In 1679, Louis XIV (1643-1715) ordered carbines to be issued to the two best riflemen in each cavalry company of his line regiments. After the superior effectiveness of such horsemen, whose main targets were the officers of the enemy, was demonstrated, the king decided in 1693 to form a whole regiment of carabinieri and gave it the name of the Royal Carabinieri.
The Bavarian Elector Maximilian II Emmanuel, who had good political and family ties with the French court, followed his example and adopted the Carabinieri in 1696, and the term "carabinieri" became common in the Bavarian army.
In the War of the Spanish Succession (1701-1714), Bavaria joined France, but the Franco-Bavarian army was defeated in 1704 at the Battle of Blenheim. The Bavarians retreated across the Rhine and, due to heavy losses, disbanded their three dragoon regiments (at that time they were considered light cavalry) in order to strengthen the three cuirassier regiments. Of the remaining 344 people, a six-squadron light cavalry regiment was formed, which was named Prince Philip's carabinieri in honor of the six-year-old son of Maximilian II.

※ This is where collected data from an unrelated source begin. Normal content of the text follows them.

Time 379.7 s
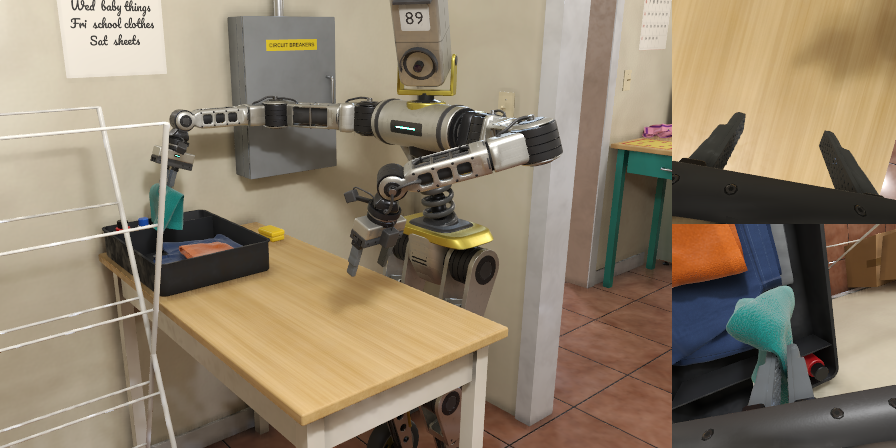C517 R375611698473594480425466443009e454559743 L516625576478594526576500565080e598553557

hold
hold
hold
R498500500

As fate would have it, in their first campaign, during the Battle of Elixem (1705), Prince Philip's Carabinieri clashed with a regiment of British cavalry, also known as the Carabinieri. Heavy casualties took place on both sides, with the Bavarians losing their military standard, captured by the British. But … as a result of a counterattack by the cuirassiers from Cologne, the standard was repulsed and returned to the confused Bavarians.
Due to a weak influx of recruits, the regiment was disbanded in 1711, and its men joined other regiments.

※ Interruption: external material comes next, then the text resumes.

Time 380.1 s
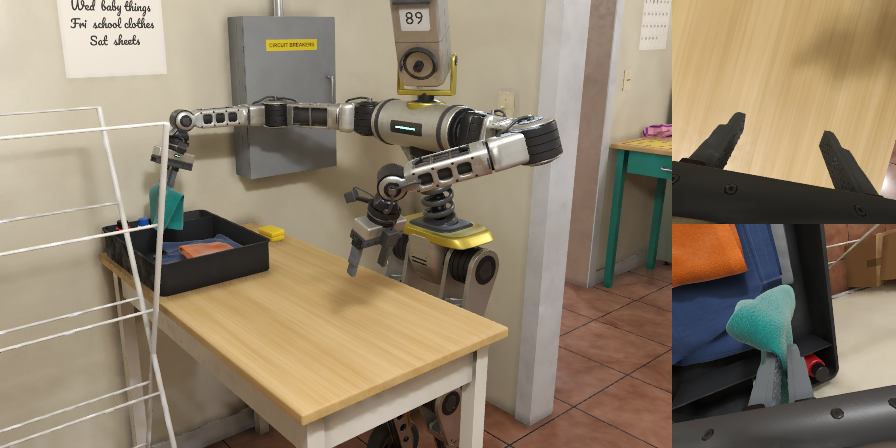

It is clear that the "heavy riders" were unsuitable for solving many important tasks that were easily solved by light-horse riders. For example, hussars! During the Great Turkish campaign against Vienna (1683), Austria was devastated by both Turks and Tatars, and light Hungarian horsemen - hussars. They were led by Imre Thokli, a Hungarian prince who led the uprising against the Habsburgs. With the help of allied troops from Poland and the German states, the Austrians managed to defend Vienna, and then launch an offensive against Turkey. And just then, preparing for further campaigns to the east, the Austrian Emperor Leopold I founded the first regular Austrian hussar regiment (in 1688).

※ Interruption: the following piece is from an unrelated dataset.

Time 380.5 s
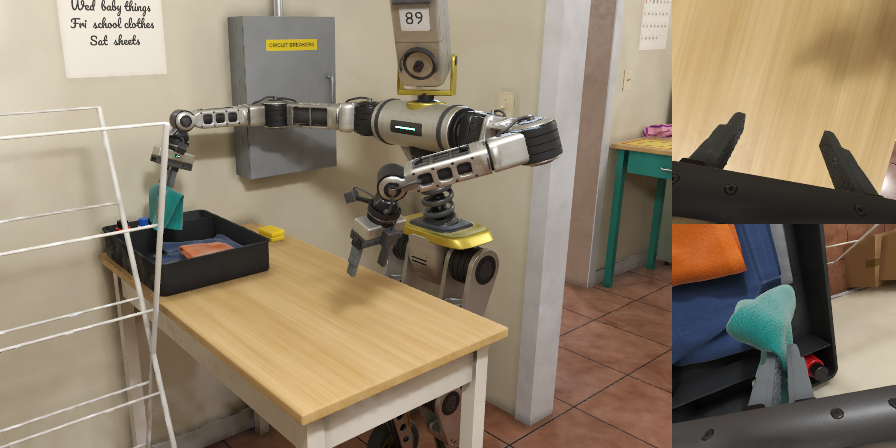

The Austrian army already had detachments of light horsemen, which could number up to 3,000 people. They were led by Hungarian and Croatian nobles who could change overnight, especially if the Viennese court tried to force them to fulfill their feudal duties. Therefore, Leopold ordered Count Adam Chobor to select 1,000 people and form them into an imperial hussar regiment, which would be paid from the imperial treasury, and by virtue of this, remain loyal to the crown. It was supposed to consist of men between the ages of 24 and 35 and have horses ranging in height from 140 to 150 cm, 5 and up to 7 years old. The regiment had ten companies of 100 hussars each. Officers of other Austrian regular cavalry units had a low opinion of the hussars, considering them "a little better than bandits on horseback." However, they proved to be very effective in combat. Therefore, in 1696, a second regiment was formed under the command of Colonel Dick, and there a third, commanded by Colonel Forgach, in 1702. The idea seemed sound, and the hussar was brought up in France (1692) and in Spain (1695).